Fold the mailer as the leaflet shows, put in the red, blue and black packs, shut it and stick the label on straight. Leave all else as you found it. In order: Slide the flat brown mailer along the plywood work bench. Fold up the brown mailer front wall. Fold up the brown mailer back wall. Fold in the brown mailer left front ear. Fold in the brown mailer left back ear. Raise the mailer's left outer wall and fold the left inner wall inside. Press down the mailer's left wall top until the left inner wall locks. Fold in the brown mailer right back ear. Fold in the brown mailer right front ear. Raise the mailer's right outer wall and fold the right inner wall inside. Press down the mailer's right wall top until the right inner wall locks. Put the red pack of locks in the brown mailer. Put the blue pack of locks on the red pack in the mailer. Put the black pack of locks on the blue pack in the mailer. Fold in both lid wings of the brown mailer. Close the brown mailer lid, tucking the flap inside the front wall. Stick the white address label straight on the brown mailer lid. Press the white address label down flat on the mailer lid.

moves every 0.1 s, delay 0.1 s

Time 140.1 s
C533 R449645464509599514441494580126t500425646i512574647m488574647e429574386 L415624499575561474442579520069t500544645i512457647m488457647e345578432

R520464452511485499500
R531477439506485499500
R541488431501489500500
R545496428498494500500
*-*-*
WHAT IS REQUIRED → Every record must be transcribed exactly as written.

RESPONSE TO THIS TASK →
Fold the mailer as the leaflet shows, put in the red, blue and black packs, shut it and stick the label on straight. Leave all else as you found it. In order: Slide the flat brown mailer along the plywood work bench. Fold up the brown mailer front wall. Fold up the brown mailer back wall. Fold in the brown mailer left front ear. Fold in the brown mailer left back ear. Raise the mailer's left outer wall and fold the left inner wall inside. Press down the mailer's left wall top until the left inner wall locks. Fold in the brown mailer right back ear. Fold in the brown mailer right front ear. Raise the mailer's right outer wall and fold the right inner wall inside. Press down the mailer's right wall top until the right inner wall locks. Put the red pack of locks in the brown mailer. Put the blue pack of locks on the red pack in the mailer. Put the black pack of locks on the blue pack in the mailer. Fold in both lid wings of the brown mailer. Close the brown mailer lid, tucking the flap inside the front wall. Stick the white address label straight on the brown mailer lid. Press the white address label down flat on the mailer lid.

moves every 0.1 s, delay 0.1 s

Time 140.1 s
C533 R449645464509599514441494580126t500425646i512574647m488574647e429574386 L415624499575561474442579520069t500544645i512457647m488457647e345578432

R520464452511485499500
R531477439506485499500
R541488431501489500500
R545496428498494500500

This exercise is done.